Ils vivent donc depuis quelques mois en Ehpad : comment retrouver en ce nouveau lieu un sens à leur vie ? Les visites se succèdent, éprouvantes. Si leur passé peut renseigner l'entourage professionnel sur leurs goûts et habitudes pour organiser les aides les mieux adaptées possibles, il ne fixe pas pour autant le sens de leur vie présente ponctuée de manques en toute sorte. L'un de leurs fils nous avait confié : "Notre père vit comme dans le brouillard : il ne parvient plus à mener sa vie comme il le voudrait, il ne sait plus, il n'a plus de repères. Lorsqu'on navigue dans le brouillard, le skipper connait des points de repères adaptés. Lorsqu'on ne sait pas, l'adaptation est difficile, voire impossible."

Et puis est apparu cette semaine comme un fil de soie à tirer, fin et fragile. Voici ce que m'a confié un autre fils de ce couple : "Au début de leur nouvelle vie en Ehpad, nous n'avons rien noté dans ActeuràVie tant leur situation nous semblait fragile et précaire. La priorité pour nous était leur adaptation : les soutenir avec les professionnels dans l'élaboration de nouveaux points de repères. A leur grande joie, nous leur tenons régulièrement compagnie mais nous repartons souvent dans le doute, réévaluant sans cesse leur situation. Nous savions que des amis à eux leur rendaient visite ce qui a conforté leur choix de rester dans leur ville. Au fil de mes visites, j'ai pris du plaisir à leur lire à haute voix des extraits d'un livre qui me plaisait, à leur dire mon émerveillement sur telle ou telle tournure littéraire.
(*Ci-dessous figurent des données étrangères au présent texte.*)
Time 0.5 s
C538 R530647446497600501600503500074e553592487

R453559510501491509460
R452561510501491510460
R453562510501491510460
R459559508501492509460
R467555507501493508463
Je leur parlais ainsi de moi et ils paraissaient intéressés. C'est là que je me suis rappelé qu'ils aimaient la littérature il y a 20 ans ! Je leur ai proposé de leur lire quelque chose d'un auteur qu'ils appréciaient. J'ai proposé des noms et je suis revenu avec une dizaine de livres de chez eux. Et me voici découvrant Jean Giono sélectionné sans hésitation par mon père. C'était, aux dires de ma mère, l'un de ses préférés. J'ai commencé à peine cette lecture que déjà le sourire de mon père exprima son contentement tout comme la prestance de ma mère. Je ne sais pas si mon père comprend encore la mécanique littéraire mais je suis sûr qu'il la ressent. Bon, c'est vrai que j'ai quelques talents de conteur... ça aide. Mais je crois surtout que ce qui compte là, c'est le plaisir partagé, c'est le fait d'avoir trouvé un terrain d'entente au-delà des mots. Alors naturellement j'ai noté tout cela dans ActeuràVie, leurs auteurs perdus mais aussi notre vécu présent. Si ça fonctionne, ce sera nos rendez-vous littéraires que nous pourrons transmettre au moyen d'ActeuràVie... Nous verrons bien..."

Et je me demande : qui d'autres que les proches de la personne pourraient-ils entreprendre tout ce travail de rabibochage et en rendre compte ? Personne !

L'un des points forts d'ActeuràVie est de permettre aux familles et aux proches de la personne d'être parties prenantes dans le dispositif d'accompagnement.